Direktur Tata Negara Direktorat Jenderal Administrasi Hukum Umum (Ditjen AHU) Kemenkum dan HAM Baroto menilai penguatan tata kelola internal dapat membuat partai politik kembali kepada muruah.
“Apabila parpol berfungsi dengan baik, maka tujuan untuk membangun negara yang demokratis bisa tercapai,” kata Baroto di Jakarta, Jumat, 27 September 2024.
Ia mengatakan salah satu permasalahan tata kelola internal partai politik yang terjadi saat ini. Salah satunya berupa ketidaksesuaian langkah dengan standar anggaran dasar/anggaran rumah tangga (AD/ART).
Dalam AD/ART, biasanya suatu partai politik telah menetapkan waktu penyelenggaraan kongres maupun musyawarah nasional (munas). Akhirnya, mekanisme pergantian kepengurusan.
Namun saat ini, ia melihat banyak partai tidak ada identitas. Mereka tiba-tiba mengajukan perubahan kepengurusan kepada Ditjen AHU Kemenkum dan HAM tanpa menyelenggarakan kongres atau munas.
Selain ketidaksesuaian langkah partai politik dengan AD/ART, ia membeberkan terdapat beberapa permasalahan lainnya dalam tata kelola internal partai politik. Perinciannya, peran pemerintah terhadap partai politik, status badan hukum partai politik apabila ada pelanggaran administrasi. Kemudian, mekanisme evaluasi partai politik, hingga fenomena akuisisi partai.
Kemenkum dan HAM mencatat terdapat 76 partai politik berbadan hukum. Namun, hanya 44 partai politik yang aktif hingga saat ini. Termasuk tiga partai baru yakni Partai Gelora, Partai Ummat, dan Partai Indonesia Bangkit Bersatu (IBU). Kemudian, 18 partai yang merupakan peserta pemilihan umum (pemilu).

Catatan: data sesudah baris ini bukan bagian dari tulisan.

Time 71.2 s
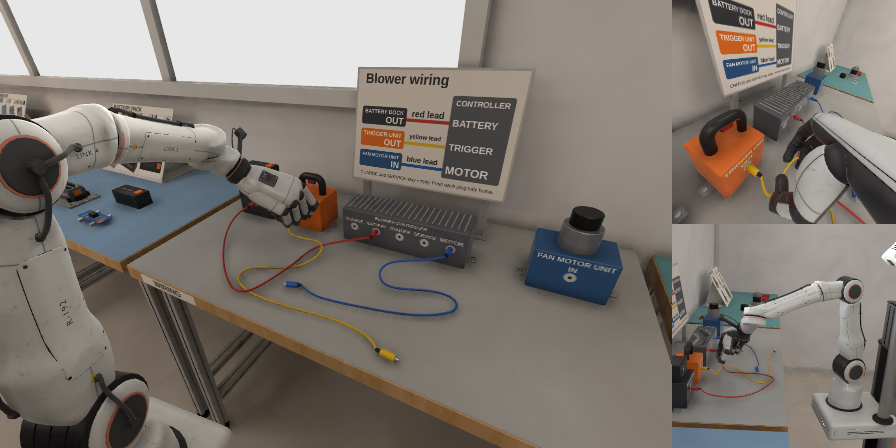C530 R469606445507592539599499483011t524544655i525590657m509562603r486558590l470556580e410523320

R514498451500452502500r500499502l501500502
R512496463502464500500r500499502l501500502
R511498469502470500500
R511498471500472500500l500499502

Selain itu, tercatat pula sebanyak 21 partai melakukan perubahan nama dan 14 partai politik merupakan akuisisi. Sebagai salah satu implikasi berbagai permasalahan tata kelola internal yang ada, Baroto menyebutkan partai politik yang baru lahir saat ini cenderung hanya melahirkan politikus, bukan negarawan. “Ini berbeda dengan partai-partai lama yang memang sudah settle sampai saat ini,” pungkasnya.